Fri, Mar 21, 2014 - Page 15 News List

Orange on alert after more employee suicides

HISTORY:Former chief executive Didier Lombard resigned after he was lambasted and forced to apologize when he suggested suicide was a ‘fashion’ at the company

The Guardian, PARIS

French telecom Orange SA is on “serious alert” after reports of a fresh spate of work-related suicides.

Since the beginning of the year, 10 of its employees have killed themselves — most for reasons “explicitly related” to their jobs, according to the company’s own stress and mental health watchdog.

Orange was formerly state-owned France Telecom, which reported a similar wave of deaths between 2008 and 2009.

The number of suicides so far this year is almost as high as for the whole of last year, when 11 workers took their own lives.

Of the 10 deaths this year — three women and seven men, the youngest aged 25 — eight have been directly linked to work, according to the observatory for stress and forced mobility, which monitors work conditions at the company.


On Wednesday, French Minister of Social Affairs and Health Marisol Touraine called the new deaths worrying.

“The company has to take the necessary measures... we cannot leave the situation as it is,” Touraine told French radio.

The observatory was set up after the earlier wave of suicides.

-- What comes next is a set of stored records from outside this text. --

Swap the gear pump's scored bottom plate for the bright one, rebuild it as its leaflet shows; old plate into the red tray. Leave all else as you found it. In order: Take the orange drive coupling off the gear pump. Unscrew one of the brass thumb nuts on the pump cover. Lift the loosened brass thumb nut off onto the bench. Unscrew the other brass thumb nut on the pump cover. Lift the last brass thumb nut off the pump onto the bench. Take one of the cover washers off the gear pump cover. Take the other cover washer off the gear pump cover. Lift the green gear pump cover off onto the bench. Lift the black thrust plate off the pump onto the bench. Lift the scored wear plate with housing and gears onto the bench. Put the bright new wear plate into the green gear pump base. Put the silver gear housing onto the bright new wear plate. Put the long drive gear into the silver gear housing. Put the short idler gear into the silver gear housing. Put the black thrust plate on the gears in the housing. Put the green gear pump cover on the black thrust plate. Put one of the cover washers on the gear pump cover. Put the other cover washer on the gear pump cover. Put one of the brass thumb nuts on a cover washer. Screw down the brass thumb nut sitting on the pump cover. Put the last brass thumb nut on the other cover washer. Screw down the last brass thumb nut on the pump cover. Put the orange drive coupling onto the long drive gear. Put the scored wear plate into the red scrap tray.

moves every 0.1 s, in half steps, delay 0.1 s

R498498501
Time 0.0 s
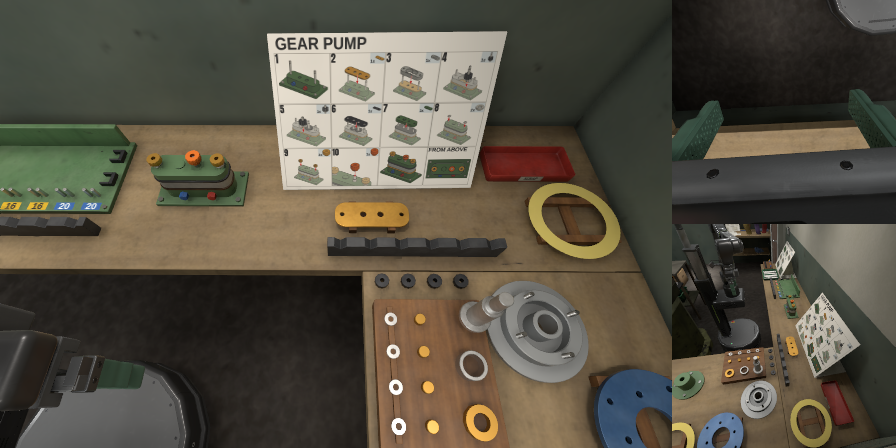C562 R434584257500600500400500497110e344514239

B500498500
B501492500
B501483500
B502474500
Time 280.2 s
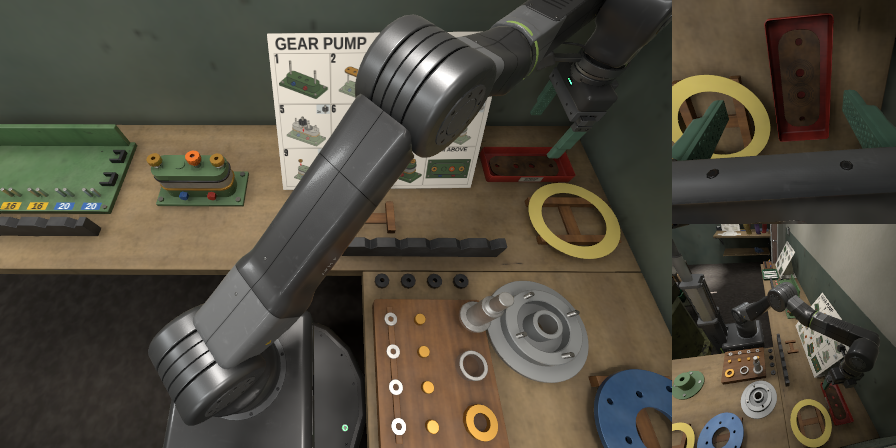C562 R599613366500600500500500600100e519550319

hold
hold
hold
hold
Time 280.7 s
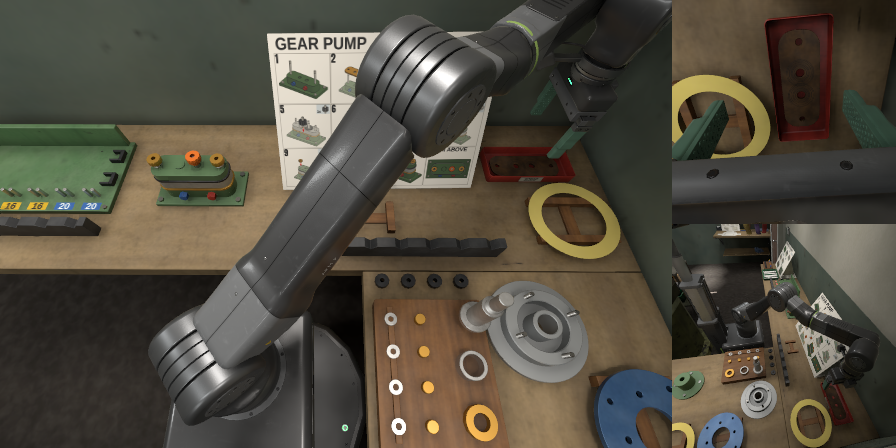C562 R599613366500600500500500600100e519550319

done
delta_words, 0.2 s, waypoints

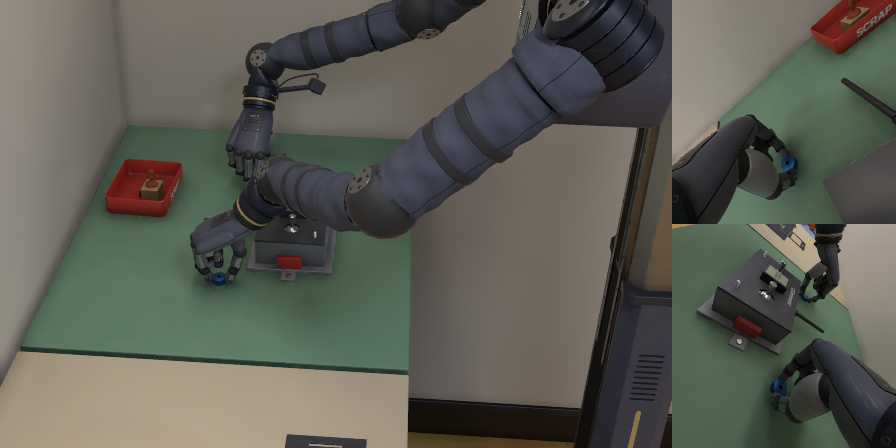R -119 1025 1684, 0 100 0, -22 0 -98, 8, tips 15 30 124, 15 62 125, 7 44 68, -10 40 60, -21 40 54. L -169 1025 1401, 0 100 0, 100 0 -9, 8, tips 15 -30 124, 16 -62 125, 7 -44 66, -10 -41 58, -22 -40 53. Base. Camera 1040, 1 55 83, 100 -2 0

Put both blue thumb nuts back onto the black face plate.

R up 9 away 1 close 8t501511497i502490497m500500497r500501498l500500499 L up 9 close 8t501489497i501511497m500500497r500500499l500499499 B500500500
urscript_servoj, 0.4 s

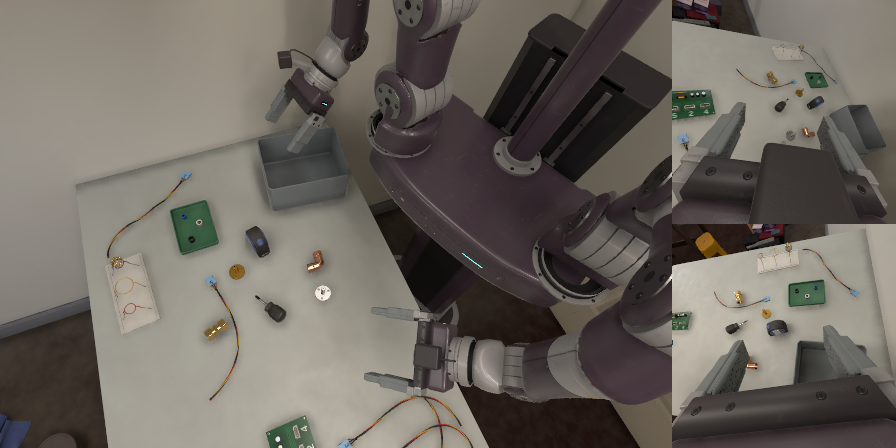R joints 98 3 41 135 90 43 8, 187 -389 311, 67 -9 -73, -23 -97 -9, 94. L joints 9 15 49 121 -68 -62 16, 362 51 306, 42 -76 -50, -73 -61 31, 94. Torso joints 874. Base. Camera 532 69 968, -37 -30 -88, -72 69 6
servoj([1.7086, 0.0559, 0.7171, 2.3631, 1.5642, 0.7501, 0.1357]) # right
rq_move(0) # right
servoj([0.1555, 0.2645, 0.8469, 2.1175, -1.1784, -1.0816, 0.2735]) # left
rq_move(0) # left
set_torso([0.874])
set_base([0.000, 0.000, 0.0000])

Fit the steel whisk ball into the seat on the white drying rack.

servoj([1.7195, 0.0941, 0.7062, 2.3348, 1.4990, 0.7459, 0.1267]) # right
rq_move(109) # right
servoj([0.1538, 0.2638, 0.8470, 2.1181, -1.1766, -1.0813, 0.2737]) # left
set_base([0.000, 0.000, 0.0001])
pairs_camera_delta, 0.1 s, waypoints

Former Orange chief executive Didier Lombard resigned after 35 employees killed themselves between 2008 and 2009. He was lambasted and forced to apologize after suggesting suicide was a “fashion” at the company.

In 2012, Lombard was put under formal police investigation accused of installing “brutal management methods” that amounted to “moral harassment.”

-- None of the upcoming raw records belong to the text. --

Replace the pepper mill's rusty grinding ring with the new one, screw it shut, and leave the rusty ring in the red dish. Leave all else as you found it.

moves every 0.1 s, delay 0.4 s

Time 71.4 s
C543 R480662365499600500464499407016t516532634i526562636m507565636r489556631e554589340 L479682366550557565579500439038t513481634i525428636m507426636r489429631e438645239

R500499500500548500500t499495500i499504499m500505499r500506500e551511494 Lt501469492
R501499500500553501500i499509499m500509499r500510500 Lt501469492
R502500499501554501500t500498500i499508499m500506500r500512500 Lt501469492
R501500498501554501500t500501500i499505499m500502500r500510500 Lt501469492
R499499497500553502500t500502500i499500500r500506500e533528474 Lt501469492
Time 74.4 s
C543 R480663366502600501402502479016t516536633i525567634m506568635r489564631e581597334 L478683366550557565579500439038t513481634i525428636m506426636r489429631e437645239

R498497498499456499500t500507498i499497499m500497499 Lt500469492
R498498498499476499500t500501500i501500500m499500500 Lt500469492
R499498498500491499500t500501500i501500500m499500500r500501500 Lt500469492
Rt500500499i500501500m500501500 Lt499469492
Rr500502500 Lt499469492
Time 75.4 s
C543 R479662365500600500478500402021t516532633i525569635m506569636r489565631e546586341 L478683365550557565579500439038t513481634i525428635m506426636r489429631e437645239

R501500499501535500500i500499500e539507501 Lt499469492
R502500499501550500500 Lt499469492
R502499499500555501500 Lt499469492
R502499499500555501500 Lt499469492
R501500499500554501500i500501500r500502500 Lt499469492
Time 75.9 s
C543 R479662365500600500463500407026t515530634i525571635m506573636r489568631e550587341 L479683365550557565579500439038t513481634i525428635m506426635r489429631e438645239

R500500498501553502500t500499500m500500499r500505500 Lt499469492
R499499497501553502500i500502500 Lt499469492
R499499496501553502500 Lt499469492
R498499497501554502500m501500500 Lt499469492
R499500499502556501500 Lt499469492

Le Parisien published an internal company document from 2006 in which Lombard allegedly told directors he was determined to cut 22,000 jobs, adding: “I’ll do it in one way or the other, by the window or by the door.”

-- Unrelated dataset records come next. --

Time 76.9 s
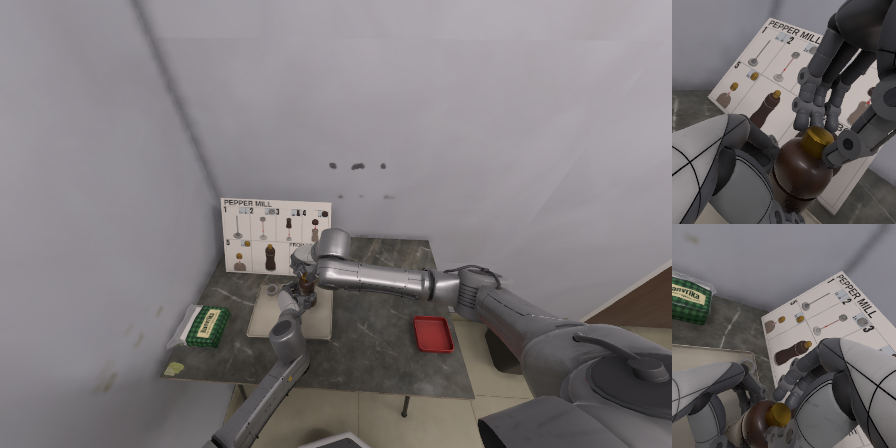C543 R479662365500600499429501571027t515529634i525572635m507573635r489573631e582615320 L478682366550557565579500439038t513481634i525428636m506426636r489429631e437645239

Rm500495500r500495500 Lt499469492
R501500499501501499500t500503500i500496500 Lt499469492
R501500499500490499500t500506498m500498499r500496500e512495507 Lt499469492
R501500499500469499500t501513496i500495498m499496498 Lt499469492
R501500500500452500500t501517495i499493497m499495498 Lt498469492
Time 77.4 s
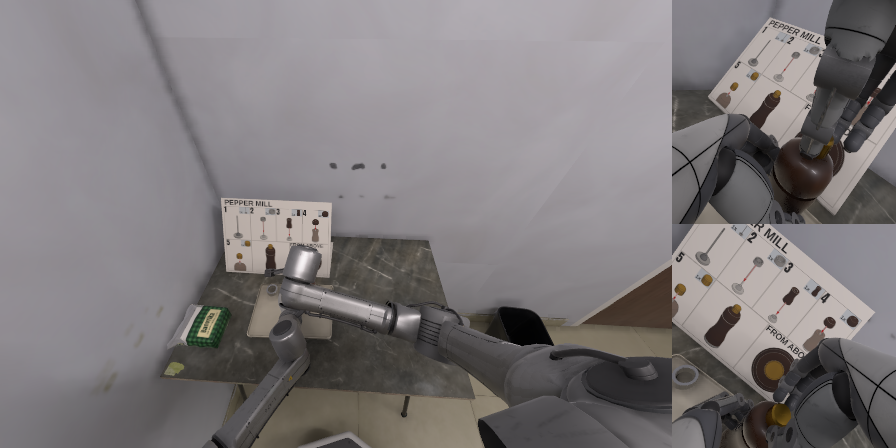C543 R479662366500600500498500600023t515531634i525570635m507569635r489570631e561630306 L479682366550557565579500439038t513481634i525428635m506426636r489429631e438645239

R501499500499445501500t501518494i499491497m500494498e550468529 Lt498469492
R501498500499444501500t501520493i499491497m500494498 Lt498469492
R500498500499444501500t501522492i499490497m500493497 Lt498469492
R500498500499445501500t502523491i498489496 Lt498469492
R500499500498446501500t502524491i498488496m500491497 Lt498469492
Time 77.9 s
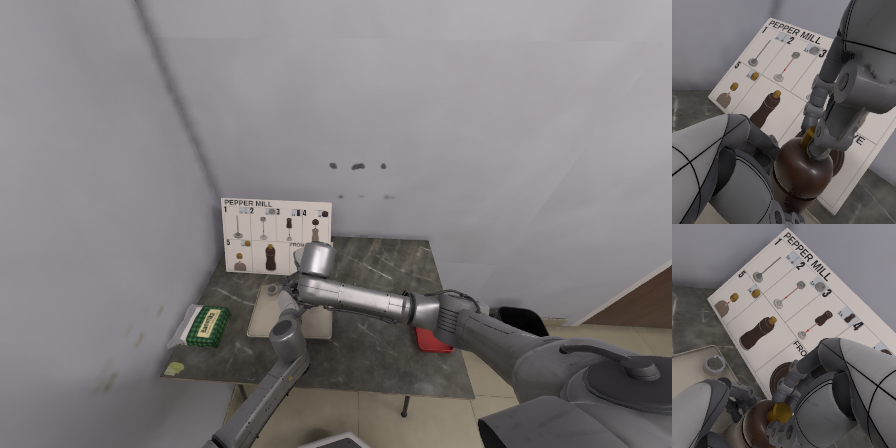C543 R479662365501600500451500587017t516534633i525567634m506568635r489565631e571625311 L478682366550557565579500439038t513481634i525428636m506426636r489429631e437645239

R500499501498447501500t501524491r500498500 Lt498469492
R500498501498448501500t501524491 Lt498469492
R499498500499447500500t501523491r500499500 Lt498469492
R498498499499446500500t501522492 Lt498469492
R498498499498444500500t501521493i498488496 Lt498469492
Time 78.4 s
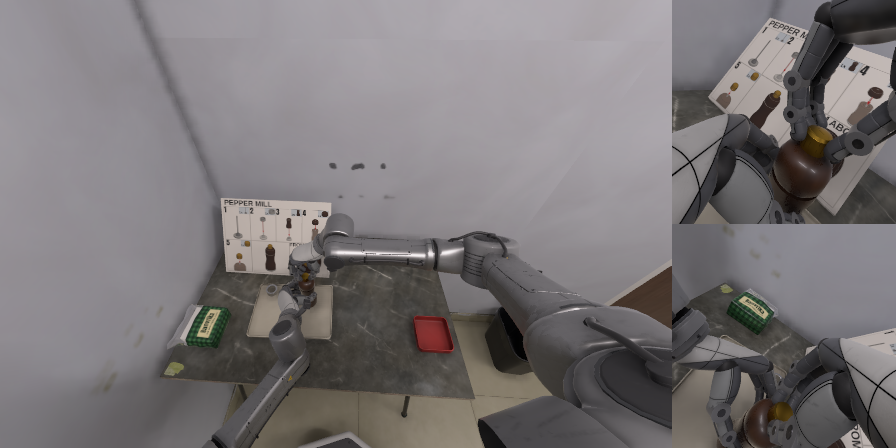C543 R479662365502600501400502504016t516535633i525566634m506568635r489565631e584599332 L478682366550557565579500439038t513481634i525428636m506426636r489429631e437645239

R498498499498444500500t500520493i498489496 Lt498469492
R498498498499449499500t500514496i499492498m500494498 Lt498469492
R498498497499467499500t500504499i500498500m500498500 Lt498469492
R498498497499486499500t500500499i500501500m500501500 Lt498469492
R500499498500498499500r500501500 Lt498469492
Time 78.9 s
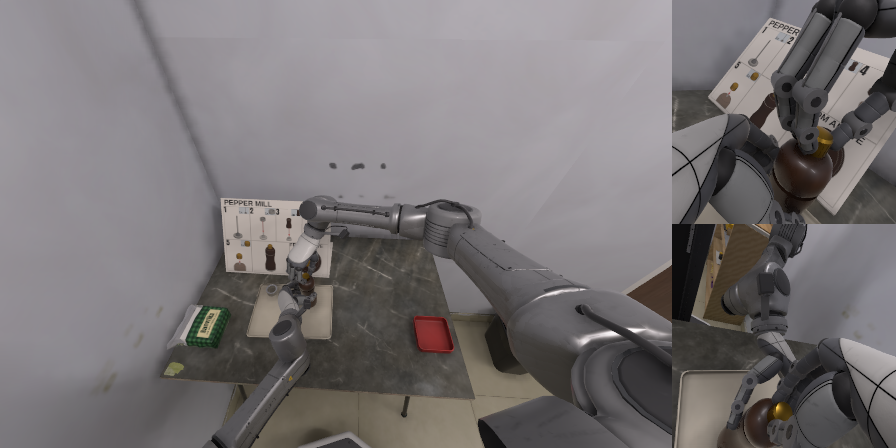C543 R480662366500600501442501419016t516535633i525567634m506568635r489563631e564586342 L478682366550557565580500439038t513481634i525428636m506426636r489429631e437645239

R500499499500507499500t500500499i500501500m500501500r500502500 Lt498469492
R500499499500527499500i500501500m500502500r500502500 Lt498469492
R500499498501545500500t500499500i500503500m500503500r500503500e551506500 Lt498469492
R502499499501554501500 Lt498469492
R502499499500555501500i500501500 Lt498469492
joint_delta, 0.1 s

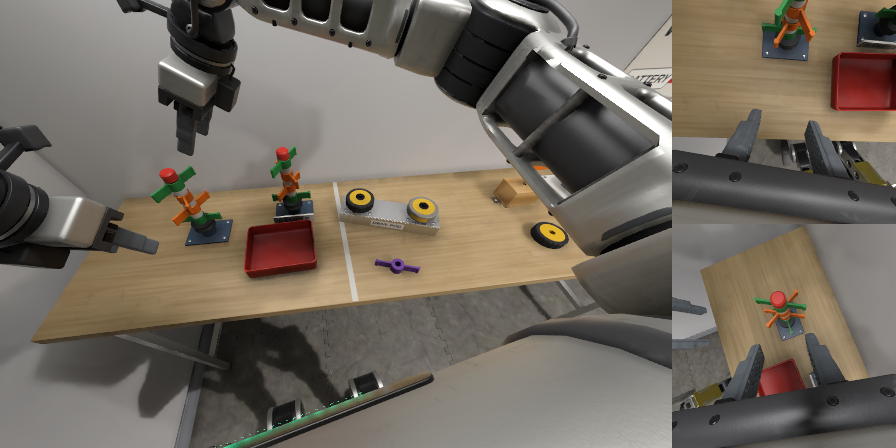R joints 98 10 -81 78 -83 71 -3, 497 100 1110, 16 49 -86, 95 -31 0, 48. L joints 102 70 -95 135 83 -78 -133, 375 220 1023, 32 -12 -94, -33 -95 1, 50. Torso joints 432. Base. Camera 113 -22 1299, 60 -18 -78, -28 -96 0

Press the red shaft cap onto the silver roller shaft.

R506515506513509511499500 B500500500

Lombard denied that his methods were the cause of the deaths. He remains under investigation.

An official report by the works inspectorate in 2010 blamed a climate of “management harassment” it said had “psychologically weakened staff and attacked their physical and mental health.”


Since then, Patrick Ackermann, delegate for the SUD union and a member of the observatory, said the situation had eased, but last month the group issued a warning to management of a “dramatic worsening” of morale within the company.

France Telecom was privatized in 2004, sparking a major restructuring and the loss of scores of jobs. The company, known since last year as Orange to match the name of its mobile phone operation, currently employs about 100,000, but has pledged further cuts to the workforce.

In a statement, Orange admitted there had been “several suicides” this year.

“Each of these acts is by its nature singular and stem from different contexts, ubt these situations remind us to be vigilant and for the need to repeatedly question the efficiency of the numerous preventative measures put in place in the past few years,” the statement said.

The firm’s mediator, Jean-Francois Colin, is to meet with staff representatives today to talk about “preventative measures” for those at risk.